Plasmodium pinotti

Scientific classification
- Domain: Eukaryota
- Clade: Sar
- Clade: Alveolata
- Phylum: Apicomplexa
- Class: Aconoidasida
- Order: Haemospororida
- Family: Plasmodiidae
- Genus: Plasmodium
- Species: P. pinotti
- Binomial name: Plasmodium pinotti Muniz and Soares, 1954

= Plasmodium pinotti =

- Authority: Muniz and Soares, 1954

Species of single-celled organism

Plasmodium pinotti is a parasite of the genus Plasmodium subgenus Giovannolaia.

Like all Plasmodium species P. pinotti has both vertebrate and insect hosts. The vertebrate hosts for this parasite are birds.

== Description ==
The parasite was first described by Muniz and Soares in 1954. It was named after Mario Pinotti.

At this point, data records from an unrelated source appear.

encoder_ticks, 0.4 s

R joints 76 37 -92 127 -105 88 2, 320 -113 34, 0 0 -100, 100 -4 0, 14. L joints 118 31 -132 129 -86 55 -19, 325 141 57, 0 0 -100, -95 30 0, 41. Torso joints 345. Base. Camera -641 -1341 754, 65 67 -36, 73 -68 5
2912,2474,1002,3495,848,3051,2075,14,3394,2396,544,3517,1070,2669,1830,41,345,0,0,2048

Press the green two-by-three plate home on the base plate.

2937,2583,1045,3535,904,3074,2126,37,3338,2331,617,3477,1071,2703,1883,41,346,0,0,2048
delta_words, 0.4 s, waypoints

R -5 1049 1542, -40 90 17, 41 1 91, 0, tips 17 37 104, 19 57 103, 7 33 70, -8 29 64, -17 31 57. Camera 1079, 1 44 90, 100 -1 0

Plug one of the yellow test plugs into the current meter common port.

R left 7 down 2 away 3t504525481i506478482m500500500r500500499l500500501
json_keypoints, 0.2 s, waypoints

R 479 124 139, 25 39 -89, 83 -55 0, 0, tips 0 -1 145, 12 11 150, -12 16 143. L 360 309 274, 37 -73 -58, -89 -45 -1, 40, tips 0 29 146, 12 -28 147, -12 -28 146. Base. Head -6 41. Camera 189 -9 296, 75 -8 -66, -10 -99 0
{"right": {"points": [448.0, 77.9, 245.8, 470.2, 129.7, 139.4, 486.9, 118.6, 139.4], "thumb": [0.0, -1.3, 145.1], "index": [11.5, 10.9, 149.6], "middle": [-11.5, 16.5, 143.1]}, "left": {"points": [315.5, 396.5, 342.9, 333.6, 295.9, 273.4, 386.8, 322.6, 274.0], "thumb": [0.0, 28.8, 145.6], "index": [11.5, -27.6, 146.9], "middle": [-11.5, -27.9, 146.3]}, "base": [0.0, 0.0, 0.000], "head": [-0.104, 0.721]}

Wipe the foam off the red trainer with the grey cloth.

== Geographical occurrence ==
This species is found in Jamaica.

== Clinical features and host pathology ==
Known hosts of this species include the bananaquit (Coereba flaveola), orangequit (Euneornis campestris), yellow-shouldered grassquit (Loxipasser anoxanthus), large toucan (Ramphastos toco) and black-faced grassquit (Tiaris bicolor).